An Energy-Efficient Dynamic Route Optimization Algorithm for Connected and Automated Vehicles Using Velocity-Space-Time Networks

This paper introduces three types of status information based on the current environmental perception and the information computing power of connected and automated vehicles (CAVs) and proposes an energy-efficient dynamic route planning algorithm without starting and stopping for the CAVs. The information types include real-time road traffic flow, traffic light and vehicle driving status (driving velocity and direction). The algorithm aims to minimize both time and energy consumption for the route. For this study, the feasibility of this energy-efficient route planning algorithm was first theoretically deduced. After introducing traffic light and driving energy consumption elements, a velocity-space-time three-dimensional network (VSTN) model was mathematically formulated to describe a dynamic route in addition to the design of the shortest route searching algorithm in VSTN. Two experimental road networks were then constructed to test and compare the energy efficiency. The first test scenario is a line road with two road conditions and various signal cycles and initial phases.

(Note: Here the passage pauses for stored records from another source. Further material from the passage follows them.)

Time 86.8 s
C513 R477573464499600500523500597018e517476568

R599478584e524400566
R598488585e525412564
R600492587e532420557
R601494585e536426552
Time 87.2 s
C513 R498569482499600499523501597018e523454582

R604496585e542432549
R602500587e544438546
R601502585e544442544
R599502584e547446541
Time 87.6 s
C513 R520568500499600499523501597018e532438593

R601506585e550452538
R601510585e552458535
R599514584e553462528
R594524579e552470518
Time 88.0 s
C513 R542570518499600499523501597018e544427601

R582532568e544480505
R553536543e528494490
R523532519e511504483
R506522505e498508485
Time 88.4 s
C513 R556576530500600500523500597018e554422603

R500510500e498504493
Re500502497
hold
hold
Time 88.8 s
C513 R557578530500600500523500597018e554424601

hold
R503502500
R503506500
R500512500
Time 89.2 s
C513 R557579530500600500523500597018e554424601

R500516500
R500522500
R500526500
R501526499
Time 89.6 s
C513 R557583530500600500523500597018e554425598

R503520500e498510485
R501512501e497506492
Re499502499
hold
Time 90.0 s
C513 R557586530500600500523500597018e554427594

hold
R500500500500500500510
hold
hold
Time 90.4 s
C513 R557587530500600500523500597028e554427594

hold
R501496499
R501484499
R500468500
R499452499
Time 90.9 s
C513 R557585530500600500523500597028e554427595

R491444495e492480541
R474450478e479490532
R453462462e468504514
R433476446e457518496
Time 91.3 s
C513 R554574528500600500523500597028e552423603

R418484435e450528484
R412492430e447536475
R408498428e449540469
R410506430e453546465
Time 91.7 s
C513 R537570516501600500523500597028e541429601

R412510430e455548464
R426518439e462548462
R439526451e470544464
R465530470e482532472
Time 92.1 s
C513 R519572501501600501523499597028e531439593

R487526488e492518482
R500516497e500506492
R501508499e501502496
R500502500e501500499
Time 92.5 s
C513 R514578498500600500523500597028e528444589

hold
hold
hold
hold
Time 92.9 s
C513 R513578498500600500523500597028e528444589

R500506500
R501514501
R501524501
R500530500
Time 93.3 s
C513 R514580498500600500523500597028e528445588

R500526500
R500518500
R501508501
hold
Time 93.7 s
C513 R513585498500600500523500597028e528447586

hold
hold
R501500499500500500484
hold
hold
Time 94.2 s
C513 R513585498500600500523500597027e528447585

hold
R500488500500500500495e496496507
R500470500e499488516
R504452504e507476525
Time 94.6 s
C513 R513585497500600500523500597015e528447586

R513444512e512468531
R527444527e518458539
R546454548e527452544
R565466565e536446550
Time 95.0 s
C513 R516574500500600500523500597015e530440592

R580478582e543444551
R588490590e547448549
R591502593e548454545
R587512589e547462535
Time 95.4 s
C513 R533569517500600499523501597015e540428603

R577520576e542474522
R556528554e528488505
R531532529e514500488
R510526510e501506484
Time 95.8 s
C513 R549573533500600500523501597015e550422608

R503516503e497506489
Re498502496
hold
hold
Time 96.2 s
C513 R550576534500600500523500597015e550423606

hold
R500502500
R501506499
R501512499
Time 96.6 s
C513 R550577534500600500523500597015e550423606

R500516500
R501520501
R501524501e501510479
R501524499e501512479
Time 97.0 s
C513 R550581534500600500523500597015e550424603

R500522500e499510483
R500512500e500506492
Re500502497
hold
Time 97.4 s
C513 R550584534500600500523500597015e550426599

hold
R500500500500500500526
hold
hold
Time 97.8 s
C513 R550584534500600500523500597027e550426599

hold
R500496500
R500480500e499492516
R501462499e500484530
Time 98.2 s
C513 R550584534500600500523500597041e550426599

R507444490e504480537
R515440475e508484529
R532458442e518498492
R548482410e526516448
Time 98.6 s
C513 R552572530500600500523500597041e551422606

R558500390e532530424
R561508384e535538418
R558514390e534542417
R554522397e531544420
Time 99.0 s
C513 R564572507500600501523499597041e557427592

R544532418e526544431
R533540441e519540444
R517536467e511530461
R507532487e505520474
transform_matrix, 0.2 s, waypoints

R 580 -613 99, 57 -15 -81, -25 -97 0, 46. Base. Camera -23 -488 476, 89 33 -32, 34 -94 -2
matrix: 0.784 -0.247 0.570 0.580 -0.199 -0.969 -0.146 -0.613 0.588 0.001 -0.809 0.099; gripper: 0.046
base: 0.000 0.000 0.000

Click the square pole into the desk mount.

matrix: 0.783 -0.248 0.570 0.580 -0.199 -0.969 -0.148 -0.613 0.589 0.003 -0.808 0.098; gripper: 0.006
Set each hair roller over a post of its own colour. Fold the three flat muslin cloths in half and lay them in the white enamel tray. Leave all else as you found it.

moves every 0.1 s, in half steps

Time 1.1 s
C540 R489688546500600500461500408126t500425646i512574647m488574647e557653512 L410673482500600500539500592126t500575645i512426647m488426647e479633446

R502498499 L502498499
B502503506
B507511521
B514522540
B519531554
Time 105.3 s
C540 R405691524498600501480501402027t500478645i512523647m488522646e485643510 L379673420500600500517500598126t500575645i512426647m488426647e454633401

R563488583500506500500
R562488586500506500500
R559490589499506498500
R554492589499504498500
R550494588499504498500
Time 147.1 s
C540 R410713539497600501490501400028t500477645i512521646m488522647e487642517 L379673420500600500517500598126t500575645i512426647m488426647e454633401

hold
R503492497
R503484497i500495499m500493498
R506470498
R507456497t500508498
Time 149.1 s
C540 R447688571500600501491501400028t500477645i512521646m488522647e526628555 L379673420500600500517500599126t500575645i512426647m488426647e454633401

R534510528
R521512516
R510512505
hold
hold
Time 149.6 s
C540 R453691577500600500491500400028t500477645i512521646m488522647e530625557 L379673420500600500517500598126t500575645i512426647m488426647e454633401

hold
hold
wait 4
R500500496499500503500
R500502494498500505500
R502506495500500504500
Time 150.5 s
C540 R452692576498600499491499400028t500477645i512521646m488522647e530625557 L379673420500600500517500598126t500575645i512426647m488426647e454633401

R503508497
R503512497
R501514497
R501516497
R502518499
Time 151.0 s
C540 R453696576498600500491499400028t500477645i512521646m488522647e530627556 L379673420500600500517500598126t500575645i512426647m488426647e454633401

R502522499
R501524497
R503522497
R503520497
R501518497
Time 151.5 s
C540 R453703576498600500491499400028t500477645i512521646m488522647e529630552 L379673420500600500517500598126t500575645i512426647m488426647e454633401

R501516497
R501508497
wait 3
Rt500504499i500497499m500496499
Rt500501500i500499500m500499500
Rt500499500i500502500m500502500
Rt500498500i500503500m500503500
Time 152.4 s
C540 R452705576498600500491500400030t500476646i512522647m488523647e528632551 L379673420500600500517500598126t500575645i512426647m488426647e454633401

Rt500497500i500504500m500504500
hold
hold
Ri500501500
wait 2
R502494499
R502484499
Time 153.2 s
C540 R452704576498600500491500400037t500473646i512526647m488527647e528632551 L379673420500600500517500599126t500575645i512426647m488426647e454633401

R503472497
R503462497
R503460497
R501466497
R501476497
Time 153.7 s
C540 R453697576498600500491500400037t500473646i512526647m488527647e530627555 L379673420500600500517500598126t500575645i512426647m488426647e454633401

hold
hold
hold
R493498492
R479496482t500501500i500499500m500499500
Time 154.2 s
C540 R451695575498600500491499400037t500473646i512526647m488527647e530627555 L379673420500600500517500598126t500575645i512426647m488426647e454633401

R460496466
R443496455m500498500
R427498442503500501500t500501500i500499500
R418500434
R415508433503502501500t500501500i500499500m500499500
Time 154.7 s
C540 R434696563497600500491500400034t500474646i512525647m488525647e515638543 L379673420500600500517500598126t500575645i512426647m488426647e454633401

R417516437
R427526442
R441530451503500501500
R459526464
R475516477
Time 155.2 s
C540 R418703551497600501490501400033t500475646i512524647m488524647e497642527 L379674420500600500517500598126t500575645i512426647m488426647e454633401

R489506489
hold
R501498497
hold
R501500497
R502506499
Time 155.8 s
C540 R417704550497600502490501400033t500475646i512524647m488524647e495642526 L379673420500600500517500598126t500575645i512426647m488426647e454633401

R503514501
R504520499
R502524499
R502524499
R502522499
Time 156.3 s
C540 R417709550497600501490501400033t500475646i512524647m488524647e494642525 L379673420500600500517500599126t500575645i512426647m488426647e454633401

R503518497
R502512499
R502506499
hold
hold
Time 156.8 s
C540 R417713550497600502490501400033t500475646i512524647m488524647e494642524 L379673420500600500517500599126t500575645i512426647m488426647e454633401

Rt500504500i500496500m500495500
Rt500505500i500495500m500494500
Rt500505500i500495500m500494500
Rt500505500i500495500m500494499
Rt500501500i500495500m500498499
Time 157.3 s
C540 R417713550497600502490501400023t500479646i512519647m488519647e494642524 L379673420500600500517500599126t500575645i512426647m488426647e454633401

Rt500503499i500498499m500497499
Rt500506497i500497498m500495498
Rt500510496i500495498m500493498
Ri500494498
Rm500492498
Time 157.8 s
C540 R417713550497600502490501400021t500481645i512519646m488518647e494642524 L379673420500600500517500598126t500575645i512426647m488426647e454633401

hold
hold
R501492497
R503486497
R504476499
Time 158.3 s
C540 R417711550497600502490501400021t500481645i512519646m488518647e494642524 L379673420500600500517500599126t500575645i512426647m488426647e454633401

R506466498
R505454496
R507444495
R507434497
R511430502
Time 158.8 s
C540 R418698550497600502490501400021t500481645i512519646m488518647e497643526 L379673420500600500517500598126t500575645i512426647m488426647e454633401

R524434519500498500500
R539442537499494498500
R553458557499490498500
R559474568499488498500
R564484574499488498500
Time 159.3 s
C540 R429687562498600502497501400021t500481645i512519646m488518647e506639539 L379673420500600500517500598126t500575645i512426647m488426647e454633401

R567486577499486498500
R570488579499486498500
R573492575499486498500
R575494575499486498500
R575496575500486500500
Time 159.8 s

The experiment shows that the cumulative energy consumption of the energy-efficient route under various scenarios is no greater than the normal route, ranging from 5.18% to 16.4%. The second test scenario involves a network located in the Jing'an district of Shanghai and is intended to verify the route searching function and energy efficiency. Compared to the traditional driving method, the new route reduces energy consumption by 10.36%. This study demonstrates that the energy efficiency does not correlate with the signal cycle or initial phase, and it appears to be random. The new algorithm proposed in this paper can be applied to dynamic route planning by CAVs and the goal of saving energy can be achieved in various road networks.